Luh Gede Sri Artini and Ni Luh Putu Sri Sandhi

The purpose of this study is to determine and compare the performance of small and medium enterprises (SME) and manufacturing company stock portfolios in the Indonesian…

Abstract

Purpose

The purpose of this study is to determine and compare the performance of small and medium enterprises (SME) and manufacturing company stock portfolios in the Indonesian, Chinese and Indian capital markets by the Sharpe Index and the significance of differences in average performance in the capital market.

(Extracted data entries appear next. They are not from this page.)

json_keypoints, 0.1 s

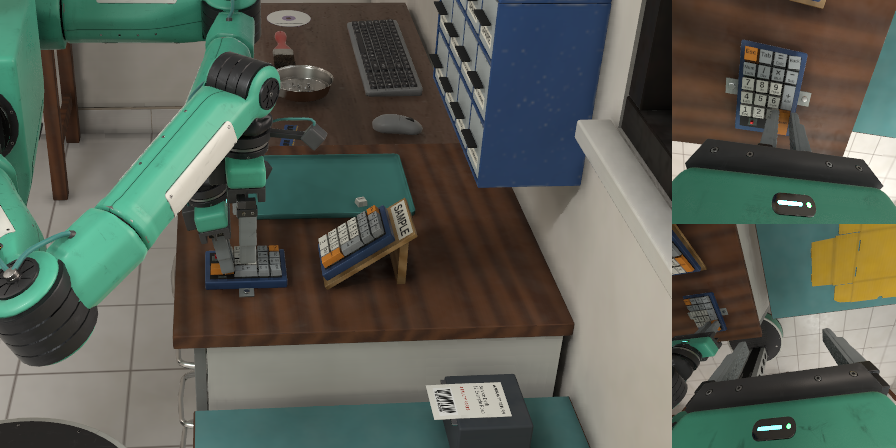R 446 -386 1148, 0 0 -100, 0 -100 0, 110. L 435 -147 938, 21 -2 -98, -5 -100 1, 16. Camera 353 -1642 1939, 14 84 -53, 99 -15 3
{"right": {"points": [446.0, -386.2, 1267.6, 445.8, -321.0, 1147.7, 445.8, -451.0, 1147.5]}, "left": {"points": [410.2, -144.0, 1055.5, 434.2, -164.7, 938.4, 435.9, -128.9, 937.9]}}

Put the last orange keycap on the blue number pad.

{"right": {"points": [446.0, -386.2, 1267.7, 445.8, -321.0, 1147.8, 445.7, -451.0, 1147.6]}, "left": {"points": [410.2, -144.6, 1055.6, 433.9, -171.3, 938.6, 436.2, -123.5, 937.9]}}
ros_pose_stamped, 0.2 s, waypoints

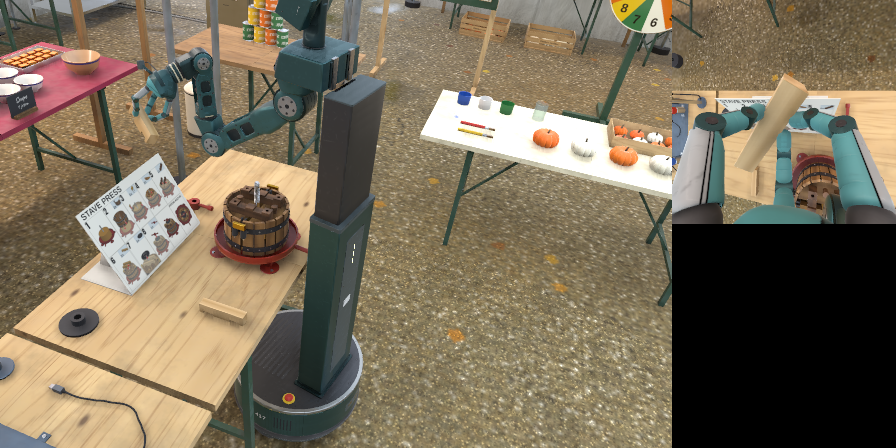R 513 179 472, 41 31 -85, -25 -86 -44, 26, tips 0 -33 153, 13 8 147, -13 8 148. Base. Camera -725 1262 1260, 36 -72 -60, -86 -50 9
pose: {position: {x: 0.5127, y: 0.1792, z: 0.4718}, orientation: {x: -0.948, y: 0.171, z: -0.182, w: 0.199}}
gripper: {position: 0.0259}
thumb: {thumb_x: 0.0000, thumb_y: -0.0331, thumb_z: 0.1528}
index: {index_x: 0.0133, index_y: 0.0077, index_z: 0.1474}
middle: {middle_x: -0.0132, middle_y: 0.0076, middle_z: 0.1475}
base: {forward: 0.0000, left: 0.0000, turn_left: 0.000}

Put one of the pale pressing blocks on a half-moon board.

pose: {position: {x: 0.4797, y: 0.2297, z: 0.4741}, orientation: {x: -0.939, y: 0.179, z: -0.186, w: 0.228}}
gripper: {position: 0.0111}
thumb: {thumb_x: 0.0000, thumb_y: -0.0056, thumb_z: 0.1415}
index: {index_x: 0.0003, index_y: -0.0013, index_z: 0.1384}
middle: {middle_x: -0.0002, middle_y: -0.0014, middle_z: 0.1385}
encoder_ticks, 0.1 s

Design/methodology/approach

This is comparative research that compared the performances of SME and manufacturing company stock portfolios in Indonesian, Chinese and Indian capital markets. The hypothesis examination of comparative test used one-way ANOVA technique on the performance of SME and manufacturing company stock portfolios in Indonesian, Chinese and Indian capital markets. One-way ANOVA test was used in the analysis to test the average difference of performance indices of SME and manufacturing company stock portfolios is in Indonesian, Chinese and Indian capital markets.

Findings

The performance of SME and manufacturing company stock portfolios in Indonesian capital market was not better than the performances of IHSG and LQ45 Index, the performance of SME and manufacturing company stock portfolios in Chinese capital market (SZSE) was better than the performance of Shenzhen Composite Index and the performance of Shenzhen A-Share Stock Price Index. The comparison of the performances of SME and manufacturing company stock portfolios in Indonesian, Chinese and Indian capital markets showed that the performance of SME and manufacturing company stock portfolios in Chinese capital market was the best and the performance of SME and manufacturing company stock portfolios in Indonesian capital market was the lowest.

Practical implications

The implication of this study was that SME and manufacturing company stock portfolios had relatively better performances in China and India, so investors should consider investing in SME and manufacturing company stocks. The performance of SME and manufacturing company stock portfolios in Indonesia was not able to exceed market and LQ45 portfolios, so the authority in Indonesia financial market should consider developing a special market for SME and manufacturing company to support the development of SME and manufacturing company in Indonesia and solve the problem of lack of funding source for SME and manufacturing company.

Originality/value

The originality of the present study is in the measurement of the performance of SME and manufacturing company stock portfolio by risk-adjusted return which returns per risk unit measured by Sharpe Index as a more beneficial measurement in measuring stock portfolio performance than average return. Comparative study of the stock portfolio performances of small medium enterprises and manufacturing company In Indonesian, Chinese and Indian stock markets, and object studies conducted in Indonesia, China and India.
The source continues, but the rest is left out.